HunyuanVideo-1.5 is a lightweight yet powerful video generation model that achieves state-of-the-art visual quality and motion coherence with only 8.3 billion parameters, enabling efficient inference on consumer-grade GPUs. This achievement is built upon several key components, including meticulous data curation, an advanced DiT architecture with selective and sliding tile attention (SSTA), enhanced bilingual understanding through glyph-aware text encoding, progressive pre-training and post-training, and an efficient video super-resolution network. Leveraging these designs, we developed a unified framework capable of high-quality text-to-video and image-to-video generation across multiple durations and resolutions. Extensive experiments demonstrate that this compact and proficient model establishes a new state-of-the-art among open-source models.

You can find all the original HunyuanVideo checkpoints under the Tencent organization.

[!TIP] Click on the HunyuanVideo models in the right sidebar for more examples of video generation tasks.

The examples below use a checkpoint from hunyuanvideo-community because the weights are stored in a layout compatible with Diffusers.

The example below demonstrates how to generate a video optimized for memory or inference speed.
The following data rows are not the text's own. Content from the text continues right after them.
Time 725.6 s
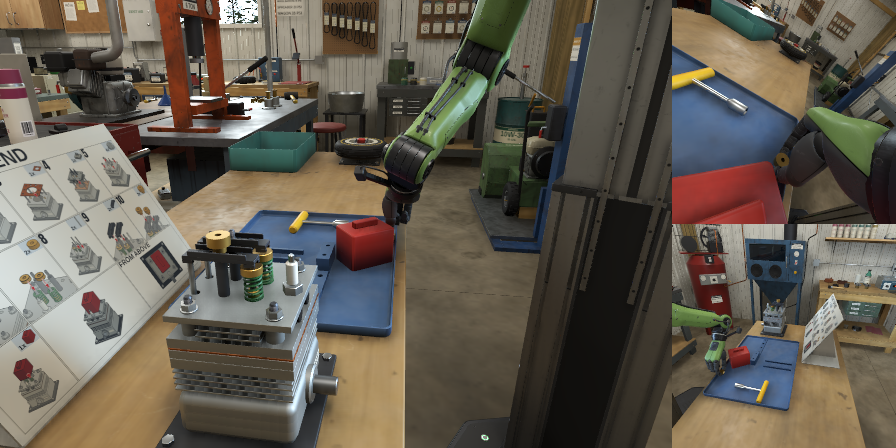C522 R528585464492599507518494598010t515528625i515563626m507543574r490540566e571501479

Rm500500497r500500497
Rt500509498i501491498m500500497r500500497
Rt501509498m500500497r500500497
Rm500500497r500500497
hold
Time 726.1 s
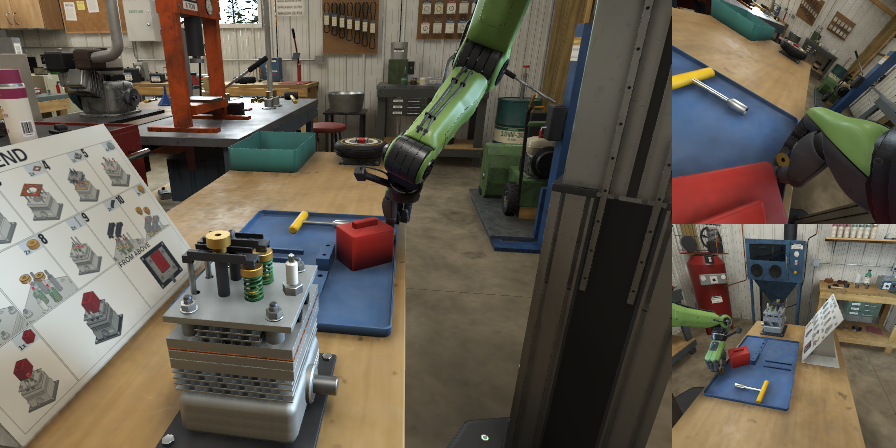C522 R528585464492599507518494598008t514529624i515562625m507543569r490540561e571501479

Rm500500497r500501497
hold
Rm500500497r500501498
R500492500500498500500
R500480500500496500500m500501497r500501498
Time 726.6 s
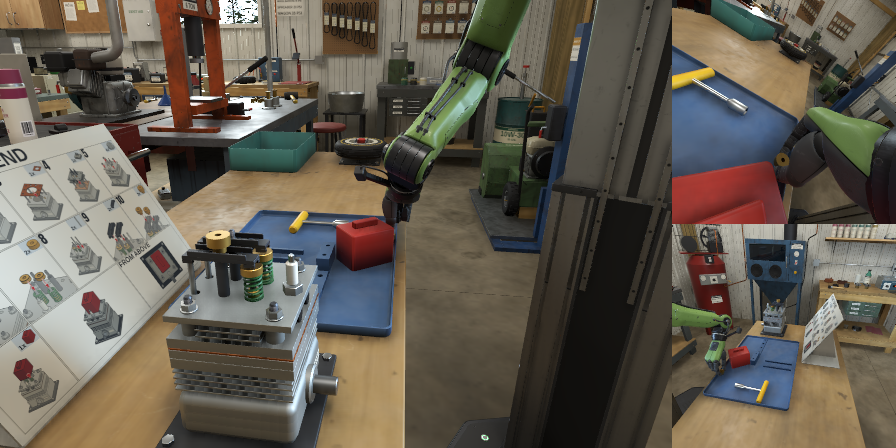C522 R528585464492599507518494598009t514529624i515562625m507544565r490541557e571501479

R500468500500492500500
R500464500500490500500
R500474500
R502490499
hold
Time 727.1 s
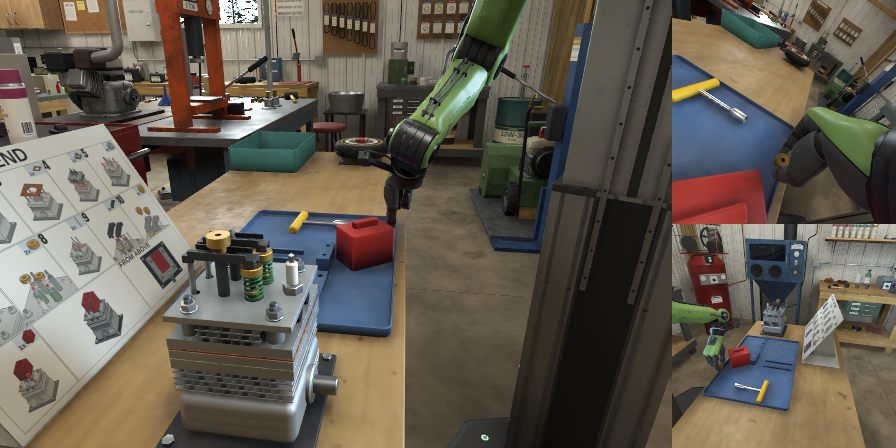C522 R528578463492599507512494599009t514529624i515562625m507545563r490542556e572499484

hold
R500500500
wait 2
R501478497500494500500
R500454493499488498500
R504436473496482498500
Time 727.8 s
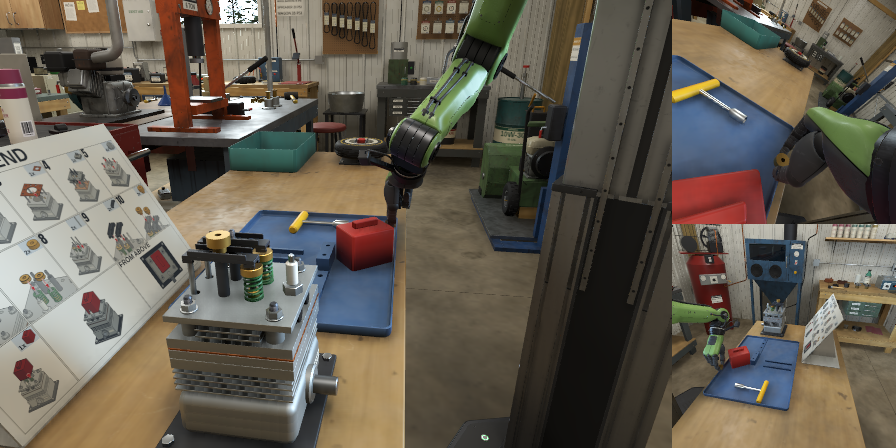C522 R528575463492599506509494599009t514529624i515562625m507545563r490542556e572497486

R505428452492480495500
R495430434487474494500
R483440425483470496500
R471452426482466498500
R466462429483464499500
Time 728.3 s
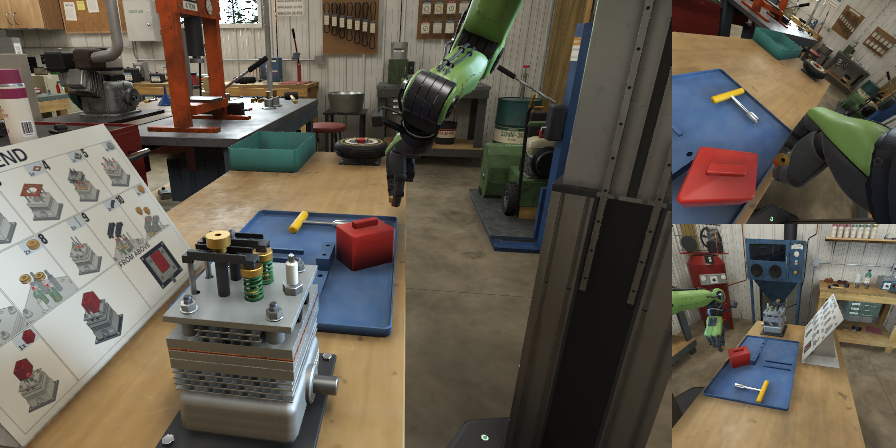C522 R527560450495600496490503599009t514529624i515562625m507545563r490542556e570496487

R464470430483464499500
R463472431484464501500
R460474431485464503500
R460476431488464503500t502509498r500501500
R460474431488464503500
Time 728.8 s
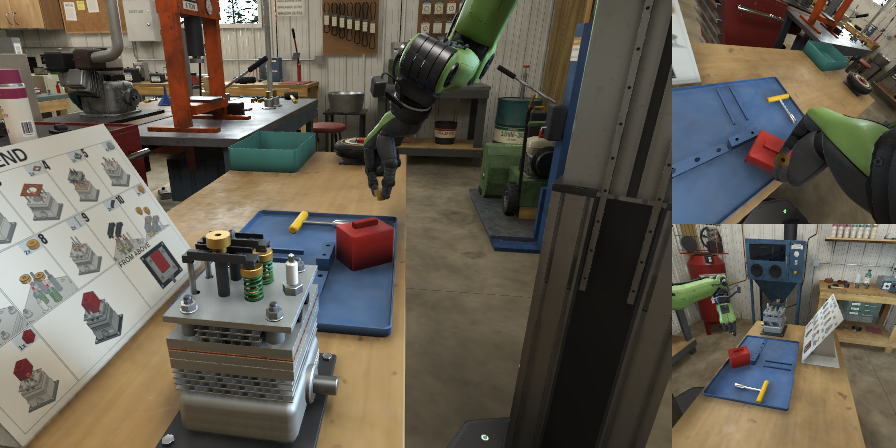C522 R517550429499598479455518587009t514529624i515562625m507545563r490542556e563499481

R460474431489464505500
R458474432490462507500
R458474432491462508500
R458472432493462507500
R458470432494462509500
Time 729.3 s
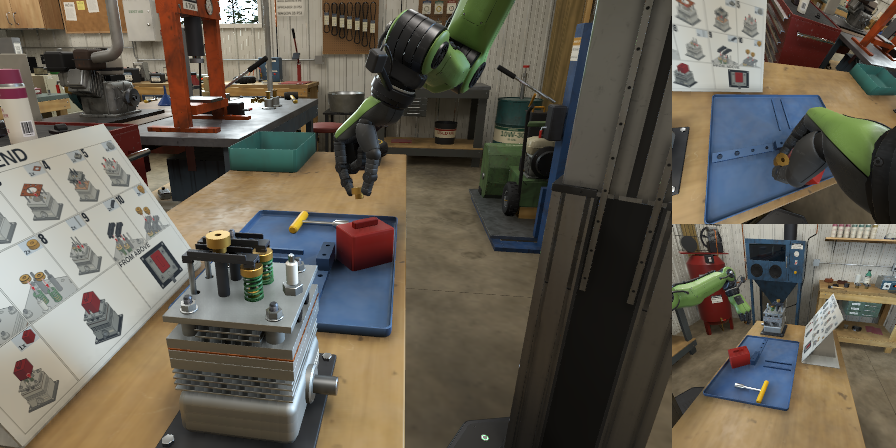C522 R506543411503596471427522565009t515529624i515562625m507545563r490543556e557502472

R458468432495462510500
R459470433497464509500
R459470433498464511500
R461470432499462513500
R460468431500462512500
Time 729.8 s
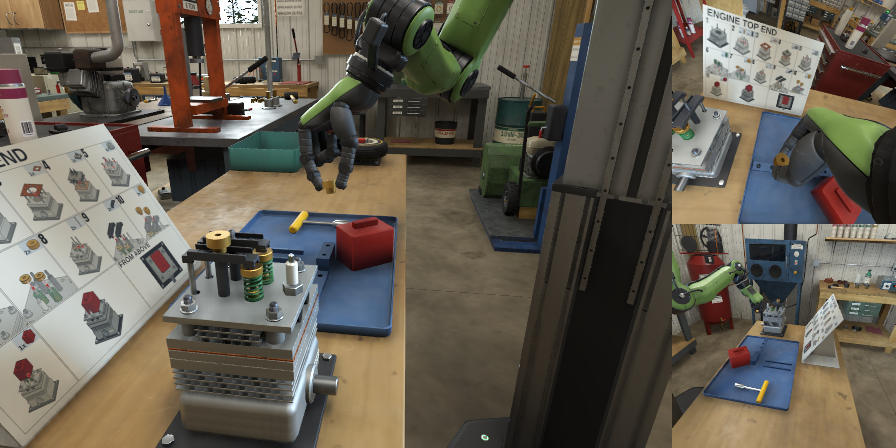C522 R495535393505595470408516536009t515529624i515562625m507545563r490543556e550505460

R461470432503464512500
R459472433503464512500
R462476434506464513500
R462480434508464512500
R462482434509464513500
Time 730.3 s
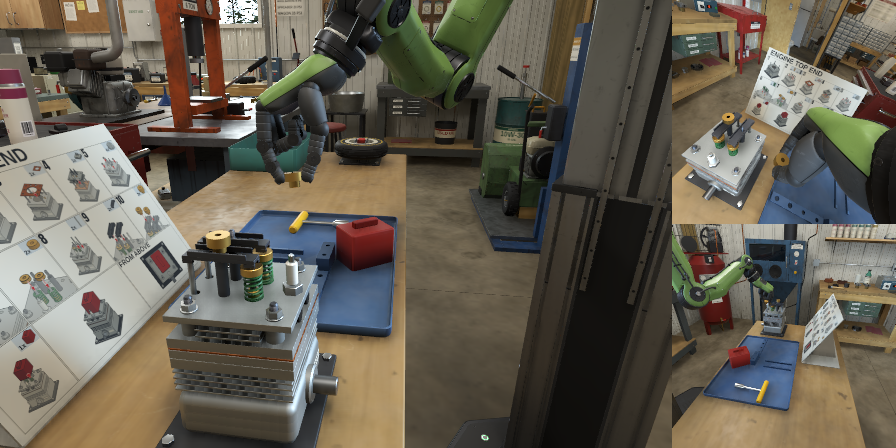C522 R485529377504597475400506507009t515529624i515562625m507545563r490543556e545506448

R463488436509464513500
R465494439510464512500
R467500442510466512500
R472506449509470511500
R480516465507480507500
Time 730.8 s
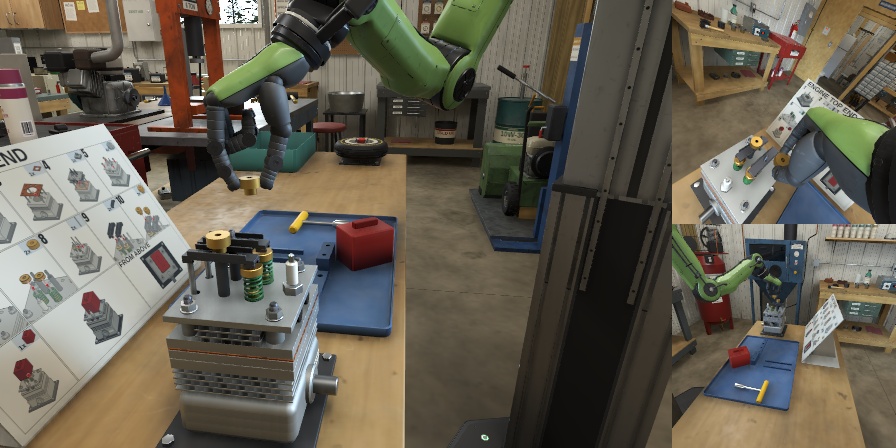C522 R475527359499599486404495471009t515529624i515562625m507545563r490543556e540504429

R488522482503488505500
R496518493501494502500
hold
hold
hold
Refer to the Reduce memory usage guide for more details about the various memory saving techniques.

import torch
from diffusers import AutoModel, HunyuanVideo15Pipeline
from diffusers.utils import export_to_video


pipeline = HunyuanVideo15Pipeline.from_pretrained(
    "HunyuanVideo-1.5-Diffusers-480p_t2v",
    torch_dtype=torch.bfloat16,
)

# model-offloading and tiling
pipeline.enable_model_cpu_offload()
pipeline.vae.enable_tiling()

prompt = "A fluffy teddy bear sits on a bed of soft pillows surrounded by children's toys."
video = pipeline(prompt=prompt, num_frames=61, num_inference_steps=30).frames[0]
export_to_video(video, "output.mp4", fps=15)

Notes

HunyuanVideo1.5 use attention masks with variable-length sequences. For best performance, we recommend using an attention backend that handles padding efficiently.
- H100/H800: _flash_3_hub or _flash_3_varlen_hub
- A100/A800/RTX 4090: flash_hub or flash_varlen_hub
- Other GPUs: sage_hub

Refer to the Attention backends guide for more details about using a different backend.

pipe.transformer.set_attention_backend("flash_hub")  # or your preferred backend

[HunyuanVideo15Pipeline] use guider and does not take guidance_scale parameter at runtime.

You can check the default guider configuration using pipe.guider:

>>> pipe.guider 
ClassifierFreeGuidance {
  "_class_name": "ClassifierFreeGuidance",
  "_diffusers_version": "0.36.0.dev0",
  "enabled": true,
  "guidance_rescale": 0.0,
  "guidance_scale": 6.0,
  "start": 0.0,
  "stop": 1.0,
  "use_original_formulation": false
}

State:
  step: None
  num_inference_steps: None
  timestep: None
  count_prepared: 0
  enabled: True
  num_conditions: 2

To update guider configuration, you can run pipe.guider = pipe.guider.new(...)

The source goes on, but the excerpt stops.